Olivia Vincent, a 2020 graduate with a bachelor’s in aviation management and associate’s in aviation flight, said her after-college plans were also disrupted when she was unable to find an aviation job after graduation.

“Normally in SIU Aviation, there’s kind of a precedent set where once you graduate from SIU with your flight instructor certificate, you kind of transition into working for SIU,” Vincent said.

Vincent said the university can usually use more flight instructors because of the amount of students, but because of the pandemic, they weren’t doing any flight instruction.

“Normally when I would have gotten at least a part time flight instruction job over the summer, at the end of the spring semester, that wasn’t available to me because there was no flight going on,” Vincent said. 

Both Holden and Vincent said they felt the effects of the pandemic on their senior year with SIU’s closure.

Vincent said she felt she missed out because of the transition to online learning.

“I definitely feel like the level of instruction, the level of knowledge and learning, wasn’t obviously the same as it would be if it was in person,” Vincent said.

Holden said he feels bad for people who had to return in the fall and deal with going back to school during a pandemic.

“I consider myself pretty lucky for this to have happened at the time that it did just because I feel bad for people that have to go back to school in a very adjusted and really tedious way,” Holden said. “I’m glad that people are going to school, I’m glad that people are continuing to be able to do cool things, but for the most part it was a good time to be where I was.” 

Both classes also saw their commencement ceremonies, typically seen as the culmination of one’s college career, canceled.

Britton said his reaction to the 1970 cancellation at the time was indifference.

“I think that students […] felt alienated from those kinds of traditional things, and so I don’t remember being terribly disappointed. My parents were disappointed, I can tell you that,” Britton said. “I was the third of three kids to go to SIU and graduate and I know my father was very disappointed that he wasn’t able to see me graduate.”

Rose said the cancellation was a disappointment.

“You wanted your parents to come and all of that and basically they just shut down the campus and that was the end of it,” Rose said.

Rose, who came to SIU from Chicago, said his parents were very interested in coming to the ceremony.
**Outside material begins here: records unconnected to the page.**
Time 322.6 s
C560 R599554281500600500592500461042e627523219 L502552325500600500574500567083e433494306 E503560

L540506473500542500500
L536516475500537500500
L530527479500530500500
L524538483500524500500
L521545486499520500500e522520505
“Two years later, I graduated with a master’s degree, and they were able to come to that one,” Rose said. “That was at Southern also. So they sort of got it made up, but missing the bachelor’s degree, that was very disappointing.” 

Vincent said she was disappointed about the cancellation of the 2020 ceremony.

“I was looking forward to walking across the stage, I know a lot of my classmates were kind of like over it at [that] point,” Vincent said. “Like their four years throughout college, they’re kind of bored with the whole thing, but I actually wanted to do it and I was just kind of sad that it got canceled.”